Утром, открыв глаза, она увидела на соседней подушке голову мужа. Леонид Иванович спал, крепко зажмурясь, припав к подушке, как ребенок к материнской груди. Только у ребенка этого был серый, седой висок и усталое, желтое лицо с высоким лбом.

Надя оделась и вышла, неслышно прикрыв за собой дверь. Она пила в столовой чай, и вальдшнеп прокаркал уже одиннадцать часов, когда Леонид Иванович в домашних туфлях на босу ногу, в галифе и подтяжках, улыбающийся и свежий после умывания, вошел к ней.

– Налей-ка мне покрепче, – сказал он, садясь возле Нади.

– Я тебе уже говорила, – она взглянула на него серыми печальными глазами. – Ну зачем ты так надрываешься? Неужели это нужно?

– Финиш, Надя. Финиш… Финишируем!

– Не понимаю…

– Надо дать перед отъездом такой удар, чтоб Ганичев никогда до меня не дотянулся. Это будет прощальный свисток Дроздова!

– Зачем ты это говоришь? – в глазах Нади засверкали слезы. – Ты же лучше, чем то, за что выдаешь себя!

– Я то, что я есть.

Леонид Иванович встал и подошел к трюмо, поставленному между двумя окнами. Посмотрел на себя исподлобья, словно собираясь боднуть, потрогал виски и, подняв голову, заложив руку за пояс брюк, сказал:

– Вот он я. Стою перед с-самим собой. Сейчас буду дополнять свой портрет описанием внутренней сущности, – он закрыл глаза и медленно открыл их. – Я вижу в этом человеке очень много недостатков. Пережитков прошлого.

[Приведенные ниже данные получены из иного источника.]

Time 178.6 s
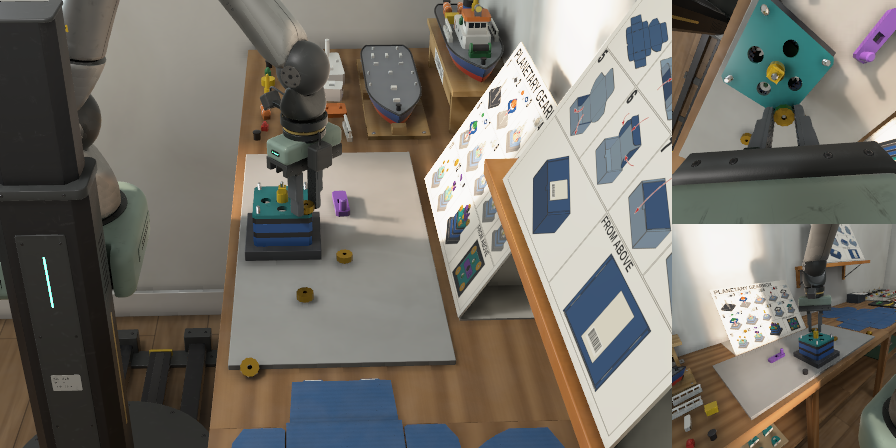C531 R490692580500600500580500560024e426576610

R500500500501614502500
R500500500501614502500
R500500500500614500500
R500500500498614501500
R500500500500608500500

Это человек переходного периода. Есть в нем остаточек того, что раньше называлось «честолюбие». И я не понимаю, как можно жить без него! Но человек будущего поймет. Я хочу работать лучше, чем Ганичев! И хочу, чтобы люди о моей работе были только хорошего мнения. Всегда с перевыполнением это мое больное место. Еще радуюсь повышениям и заслуженным наградам. Они суть свидетельства моих качеств. И в Москву еду с радостью. И знаю, что я там буду на месте. И еще много во мне есть слабостей – потому что жизнь люблю! Куда ни ткни – везде живое, нежное, чувствительное. Поэтому мне нужен панцирь, как улитке. Этот панцирь – твердая воля, которая в человеке есть положительное качество. Она его обуздывает. И я себя держу в рамках. Конечно, я никому не скажу, что я хочу дать боевой прощальный салют. Только жене дозволено знать такие вещи. Как видишь, я еще молод и не чужд человеческих страстей. В коммунизм мне, конечно, нет хода. Я весь оброс. На мне чешуя, ракушки. Но как строитель коммунизма я приемлем, я – на высоте. Таково место этого человека в жизни.

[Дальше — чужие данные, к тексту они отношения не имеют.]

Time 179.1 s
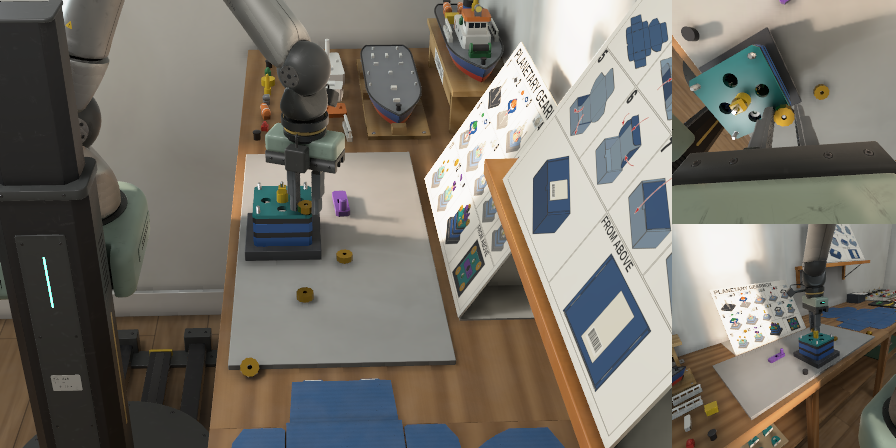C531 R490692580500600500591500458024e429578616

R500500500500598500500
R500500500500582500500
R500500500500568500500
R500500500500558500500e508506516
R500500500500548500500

Взглянув на себя еще раз, Леонид Иванович медленно вернулся к столу и, высоко поднимая брови, стал громко прихлебывать чай с ложечки.

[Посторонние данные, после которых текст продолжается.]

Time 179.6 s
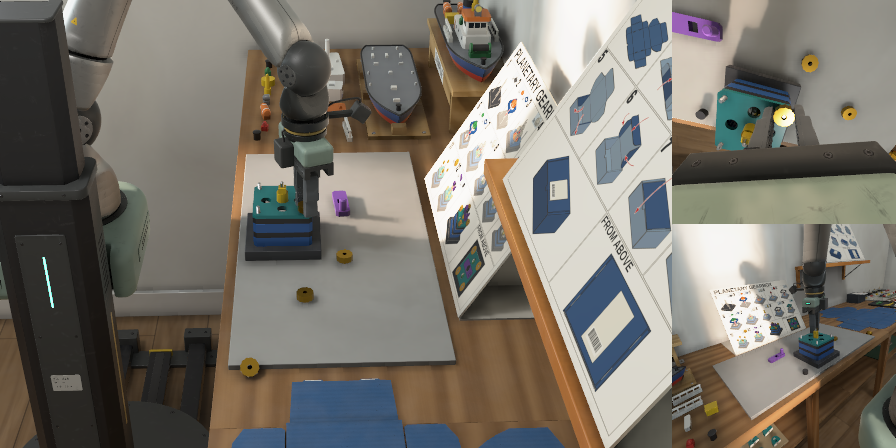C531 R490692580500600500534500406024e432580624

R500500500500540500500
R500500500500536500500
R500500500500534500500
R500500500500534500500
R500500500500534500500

– Или ты хочешь, чтобы я по-христиански? – спросил он и вдруг улыбнулся Наде, как ребенку. – А? Может, хочешь, чтобы я свою работу заваливал, получал выговора? Не-ет. Пусть это делает какой-нибудь рыцарь… Дон Карлос.

– Нет, зачем же… – Его рассуждения опять сбили Надю с толку. – Ты можешь работать просто. У тебя есть план и долг…

– Просто работать нельзя, – Леонид Иванович закрыл глаза. Он уверенно отвечал на все вопросы Нади. – Просто так никто не работает. Всегда примешивается личный момент, не поддающийся никакому фиксированию.

И на этот раз муж как будто разъяснил Наде все. Она не могла больше ни о чем спрашивать Леонида Ивановича – не было вопросов. Но когда после чая она шла в свою комнату, брови ее были сдвинуты. Она силилась вспомнить еще один, решающий вопрос, но память наглухо закрыла его.

5

Вот над чем Надя думала все последующие дни. Она попала в странное положение. Ей нужно было обязательно, во что бы то ни стало, отыскать довод в защиту того человека, чью власть она мирно и даже с восхищением признавала вначале. В домике Сьяновых она узнала много нового, и Леонид Иванович, легко отвечая на тревожные вопросы Нади, все же не успокоил ее. Лучше бы вовсе не отвечал – она уже почти нашла ответ: муж ночами занят на работе, не жалеет себя, как всякий творческий человек, не спит, устал, за всем ему не усмотреть.